Amazon OpenSearch Service supports real-time anomaly detection, which uses machine learning (ML) to proactively detect anomalies in real-time streaming data. When used to analyze application logs, it can detect anomalies such as unusually high error rates or sudden changes in the number of requests. For example, a sudden increase in the number of food delivery orders from a particular area could be due to weather changes or due to a technical glitch experienced by users from that area. The detection of such an anomaly can facilitate quick investigation and remediation of the situation.

The anomaly detection feature of Amazon OpenSearch Service uses the Random Cut Forest algorithm. This is an unsupervised algorithm that constructs decision trees from numeric input data points in order to detect outliers in the data. These outliers are regarded as anomalies. To detect anomalies in logs, we have to convert the text-based log files into numeric values so that they can be interpreted by this algorithm. In ML terminology, such conversion is commonly referred to as data preprocessing. There are several methods of data preprocessing. In this post, I explain some of these methods that are appropriate for logs.

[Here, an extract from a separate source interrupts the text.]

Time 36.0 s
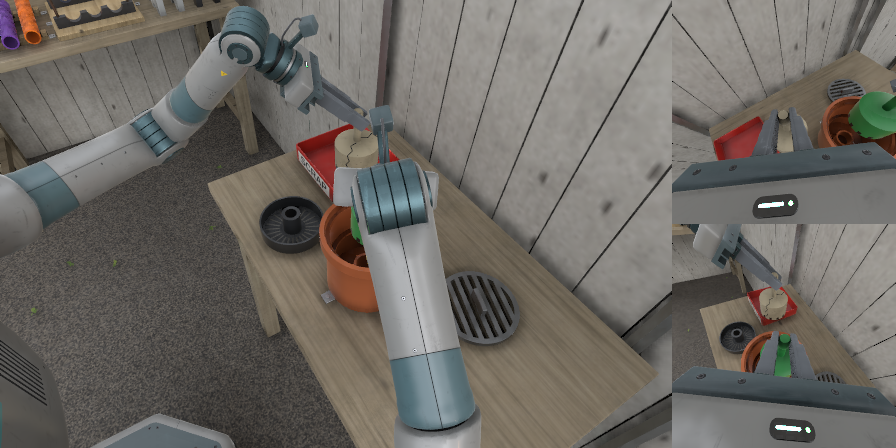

To implement the methods described in this post, you need a log aggregation pipeline that ingests log files into an Amazon OpenSearch Service domain. For information about ingesting Apache web logs, see Send Apache Web Logs to Amazon OpenSearch Service with Kinesis Firehose. For a similar method for ingesting and analyzing Amazon Simple Storage Service (Amazon S3) server access logs, see Analyzing Amazon S3 server access logs using Amazon OpenSearch Service.

Now, let’s discuss some data preprocessing methods that we can use when dealing with complex structures within log files.

Log lines to JSON documents

Although they’re text files, usually log files have some structure to the log messages, with one log entry per line. As shown in the following image, a single line in a log file can be parsed and stored in an Amazon OpenSearch Service index as a document with multiple fields. This image is an example of how an entry in an Amazon S3 access log can be converted into a JSON document.

Although you can ingest JSON documents such as the preceding image as is into Amazon OpenSearch Service, some of the text fields require further preprocessing before you can use them for anomaly detection.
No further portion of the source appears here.